Multi-task learning aims to improve generalization performance of multiple prediction tasks by appropriately sharing relevant information across them. In the context of deep neural networks, this idea is often realized by handdesigned network architectures with layers that are shared across tasks and branches that encode task-specific features. However, the space of possible multi-task deep architectures is combinatorially large and often the final architecture is arrived at by manual exploration of this space subject to designer's bias, which can be both error-prone and tedious. In this work, we propose a principled approach for designing compact multi-task deep learning architectures.
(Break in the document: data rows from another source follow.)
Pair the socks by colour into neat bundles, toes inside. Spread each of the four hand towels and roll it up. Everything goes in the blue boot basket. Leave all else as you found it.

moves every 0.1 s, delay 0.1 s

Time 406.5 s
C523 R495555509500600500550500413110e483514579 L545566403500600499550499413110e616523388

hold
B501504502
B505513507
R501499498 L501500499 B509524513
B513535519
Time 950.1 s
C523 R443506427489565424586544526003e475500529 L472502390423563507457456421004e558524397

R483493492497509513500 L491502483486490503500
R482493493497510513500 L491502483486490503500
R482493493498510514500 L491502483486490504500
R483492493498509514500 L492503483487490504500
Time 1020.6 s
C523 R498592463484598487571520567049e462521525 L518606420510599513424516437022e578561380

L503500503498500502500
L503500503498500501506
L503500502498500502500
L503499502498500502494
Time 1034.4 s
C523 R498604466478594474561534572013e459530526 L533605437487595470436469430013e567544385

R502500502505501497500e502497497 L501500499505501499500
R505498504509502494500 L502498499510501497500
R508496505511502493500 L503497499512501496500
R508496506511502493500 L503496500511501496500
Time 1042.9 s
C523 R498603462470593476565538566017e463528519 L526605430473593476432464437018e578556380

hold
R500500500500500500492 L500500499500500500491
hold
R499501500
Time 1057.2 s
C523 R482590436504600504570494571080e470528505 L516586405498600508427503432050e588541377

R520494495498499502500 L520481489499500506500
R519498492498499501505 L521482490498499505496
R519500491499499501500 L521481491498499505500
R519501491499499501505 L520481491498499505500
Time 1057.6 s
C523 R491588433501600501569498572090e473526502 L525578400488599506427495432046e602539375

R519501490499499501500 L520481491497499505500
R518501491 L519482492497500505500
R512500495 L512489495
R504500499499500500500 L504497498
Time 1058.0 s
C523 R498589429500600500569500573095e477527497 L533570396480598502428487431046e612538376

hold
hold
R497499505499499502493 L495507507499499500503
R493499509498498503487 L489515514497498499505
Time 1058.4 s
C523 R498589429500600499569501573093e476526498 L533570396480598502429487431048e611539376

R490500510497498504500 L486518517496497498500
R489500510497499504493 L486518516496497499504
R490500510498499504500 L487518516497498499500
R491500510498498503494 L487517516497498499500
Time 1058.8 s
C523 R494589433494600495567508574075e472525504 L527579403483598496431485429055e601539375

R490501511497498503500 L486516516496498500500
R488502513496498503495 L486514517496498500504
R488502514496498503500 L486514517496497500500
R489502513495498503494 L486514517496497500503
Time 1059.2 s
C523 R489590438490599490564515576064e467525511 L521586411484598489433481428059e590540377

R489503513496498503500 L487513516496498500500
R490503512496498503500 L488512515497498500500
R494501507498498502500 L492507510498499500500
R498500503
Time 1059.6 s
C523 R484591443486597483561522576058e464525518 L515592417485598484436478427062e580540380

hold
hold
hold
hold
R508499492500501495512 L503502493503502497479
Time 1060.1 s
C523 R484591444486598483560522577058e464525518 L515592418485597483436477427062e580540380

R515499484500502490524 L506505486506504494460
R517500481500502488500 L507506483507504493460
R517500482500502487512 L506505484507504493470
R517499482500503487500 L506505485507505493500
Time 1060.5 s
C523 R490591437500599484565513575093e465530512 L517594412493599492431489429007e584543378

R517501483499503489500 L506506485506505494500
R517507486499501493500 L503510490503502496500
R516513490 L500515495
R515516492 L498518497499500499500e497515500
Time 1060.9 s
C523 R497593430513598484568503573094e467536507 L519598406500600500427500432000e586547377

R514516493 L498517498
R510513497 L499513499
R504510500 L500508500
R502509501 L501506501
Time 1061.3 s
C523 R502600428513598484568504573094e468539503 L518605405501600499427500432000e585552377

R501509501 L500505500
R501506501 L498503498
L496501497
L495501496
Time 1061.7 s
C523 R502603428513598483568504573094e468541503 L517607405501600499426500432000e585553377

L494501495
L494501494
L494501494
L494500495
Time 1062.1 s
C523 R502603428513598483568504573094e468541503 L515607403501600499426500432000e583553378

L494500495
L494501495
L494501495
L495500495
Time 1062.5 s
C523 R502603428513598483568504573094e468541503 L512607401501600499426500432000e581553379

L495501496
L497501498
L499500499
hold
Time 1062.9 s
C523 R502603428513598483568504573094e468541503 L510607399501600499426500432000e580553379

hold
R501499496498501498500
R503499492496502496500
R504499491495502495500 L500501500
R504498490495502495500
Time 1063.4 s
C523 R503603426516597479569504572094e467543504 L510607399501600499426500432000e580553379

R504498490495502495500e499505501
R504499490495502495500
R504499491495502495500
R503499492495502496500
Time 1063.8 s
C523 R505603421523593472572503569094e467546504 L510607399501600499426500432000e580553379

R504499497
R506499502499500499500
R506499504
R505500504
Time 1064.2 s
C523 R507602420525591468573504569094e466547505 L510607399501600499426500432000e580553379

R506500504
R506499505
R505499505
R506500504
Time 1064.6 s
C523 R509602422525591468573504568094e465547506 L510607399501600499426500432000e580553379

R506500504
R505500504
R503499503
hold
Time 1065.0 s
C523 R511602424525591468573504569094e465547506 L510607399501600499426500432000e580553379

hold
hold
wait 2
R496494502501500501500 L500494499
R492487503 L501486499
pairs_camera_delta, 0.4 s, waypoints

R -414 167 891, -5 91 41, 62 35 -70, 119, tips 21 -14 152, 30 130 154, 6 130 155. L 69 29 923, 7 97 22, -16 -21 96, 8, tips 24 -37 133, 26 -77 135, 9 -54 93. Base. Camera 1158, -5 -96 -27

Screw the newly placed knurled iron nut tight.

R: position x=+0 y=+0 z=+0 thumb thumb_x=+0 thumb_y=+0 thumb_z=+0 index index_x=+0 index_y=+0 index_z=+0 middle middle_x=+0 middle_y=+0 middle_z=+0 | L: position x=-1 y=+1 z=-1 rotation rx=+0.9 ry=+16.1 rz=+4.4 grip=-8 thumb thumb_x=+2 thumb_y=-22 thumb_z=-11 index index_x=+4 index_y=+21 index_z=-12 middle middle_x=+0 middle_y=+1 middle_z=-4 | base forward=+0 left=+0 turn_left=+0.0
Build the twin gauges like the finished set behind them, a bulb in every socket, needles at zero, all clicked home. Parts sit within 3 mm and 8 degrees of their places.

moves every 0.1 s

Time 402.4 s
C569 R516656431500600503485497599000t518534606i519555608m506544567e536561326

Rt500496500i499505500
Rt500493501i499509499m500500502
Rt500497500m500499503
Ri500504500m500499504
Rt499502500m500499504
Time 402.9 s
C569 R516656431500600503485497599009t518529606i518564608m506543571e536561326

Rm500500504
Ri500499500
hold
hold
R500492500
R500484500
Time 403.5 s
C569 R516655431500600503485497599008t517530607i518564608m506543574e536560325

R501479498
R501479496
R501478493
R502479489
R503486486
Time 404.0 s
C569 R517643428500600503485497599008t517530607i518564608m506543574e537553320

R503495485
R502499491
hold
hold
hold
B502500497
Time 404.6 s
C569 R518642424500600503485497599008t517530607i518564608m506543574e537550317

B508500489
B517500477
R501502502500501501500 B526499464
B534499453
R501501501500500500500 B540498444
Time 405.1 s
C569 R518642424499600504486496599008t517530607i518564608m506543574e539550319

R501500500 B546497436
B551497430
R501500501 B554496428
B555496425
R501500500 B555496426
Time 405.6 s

Our approach starts with a thin network and dynamically widens it in a greedy manner during training using a novel criterion that promotes grouping of similar tasks together. Extensive evaluation on person attributes classification tasks involving facial and clothing attributes suggests that the models produced by the proposed method are fast, compact and can closely match or exceed the state-of-theart accuracy from strong baselines by much more expensive models.